KATHIE: All right, I accept. But on one condition.

SANTIAGO: Whatever you want.

KATHIE: That we take your wife and two little girls with us. And now, I’m going off to study. I don’t want you giving me bad marks. If you behave yourself, I’ll let you into another secret some time: I’ll tell you how I keep my teeth sparkling and my eyes shining, how I stop my nails from breaking, and why I never get freckles or a double chin. Ciao, professor.

SANTIAGO: Ciao, Adèle. (To himself) She’s so gorgeous, so delicious, so exciting.

ANA: And I stopped being gorgeous, delicious and exciting because you said it was frivolous and bourgeois.

SANTIAGO: (Pensively) Well, it was. (Discovering ANA) It is, Anita. Am I to blame if it’s the frivolous, bourgeois women that happen to turn me on? Is it my fault if all these free liberated women are so earnest and sober that they leave me absolutely cold, Anita? A leopard can’t change his spots. Moral principle and political persuasion carry no weight at all when it’s a matter of basic human nature.

ANA: But how come? Didn’t you teach me there was no such thing as human nature?

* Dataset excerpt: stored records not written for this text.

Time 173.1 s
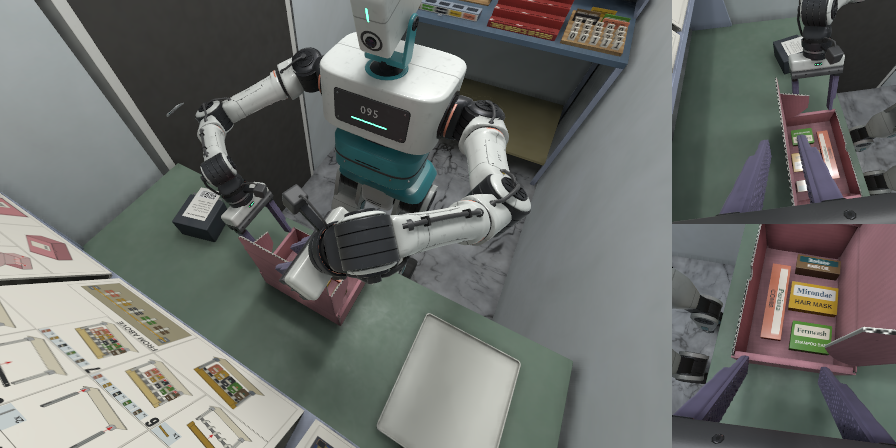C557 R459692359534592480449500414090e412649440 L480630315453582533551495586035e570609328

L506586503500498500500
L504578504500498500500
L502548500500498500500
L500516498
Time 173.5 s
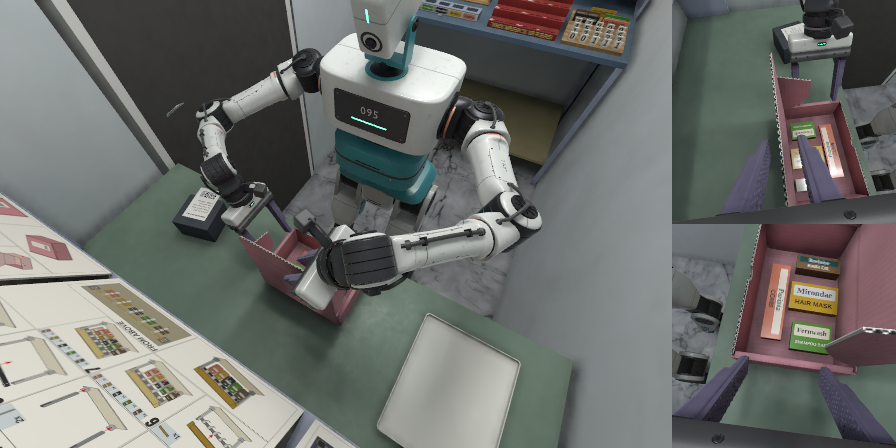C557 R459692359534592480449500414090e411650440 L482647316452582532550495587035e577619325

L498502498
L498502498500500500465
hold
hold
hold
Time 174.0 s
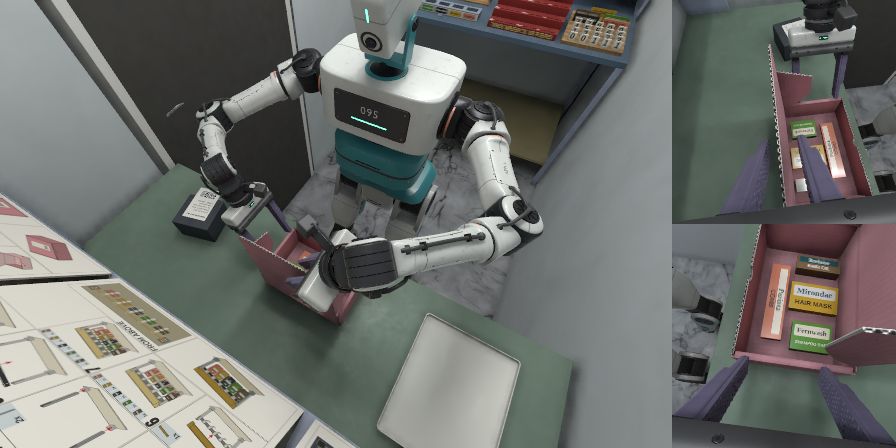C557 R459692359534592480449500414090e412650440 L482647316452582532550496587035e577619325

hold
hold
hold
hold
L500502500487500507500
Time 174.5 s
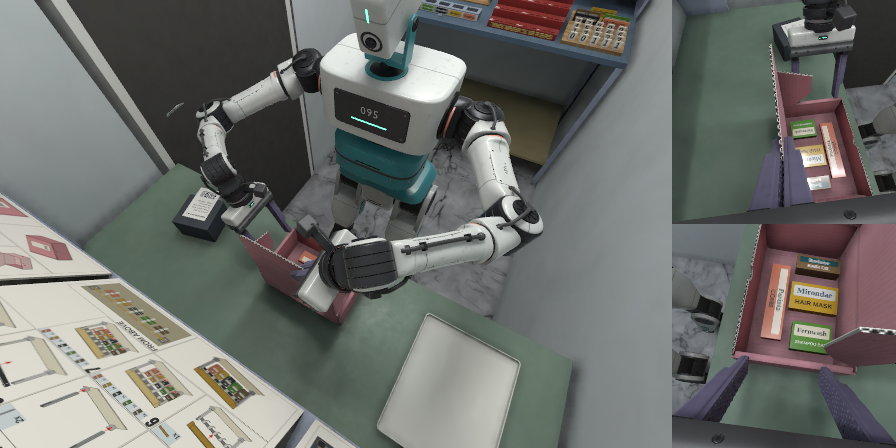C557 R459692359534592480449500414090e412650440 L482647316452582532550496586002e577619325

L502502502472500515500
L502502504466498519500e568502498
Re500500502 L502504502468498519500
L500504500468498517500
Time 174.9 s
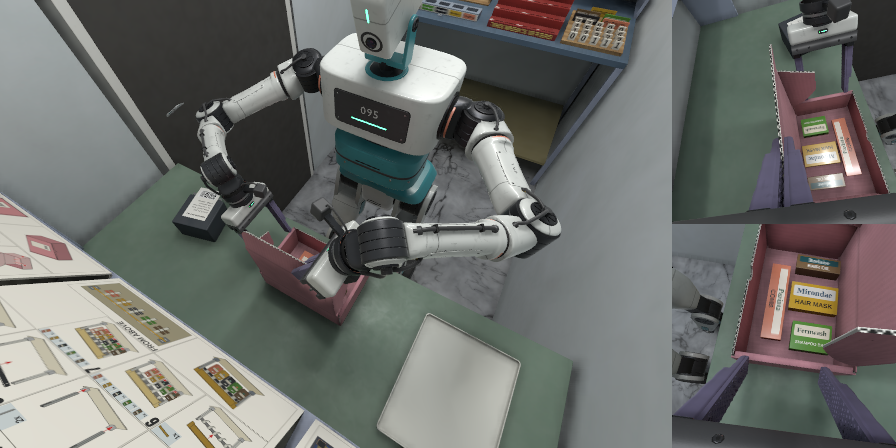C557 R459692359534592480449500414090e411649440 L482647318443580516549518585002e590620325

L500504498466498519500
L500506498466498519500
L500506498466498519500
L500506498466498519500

SANTIAGO: (Pontificating) It doesn’t exist. Human nature doesn’t exist, Anita. It’s just another piece of bourgeois trickery to justify the exploitation of the masses, Anita.

ANA: You miserable cheat! You liar!

SANTIAGO: (Magisterial) Man is made of malleable stuff, Anita. Everyone makes of himself what he chooses, Anita! Only thus can one have faith in the progress of humanity, Anita! You really must read Jean-Paul Sartre, Anita!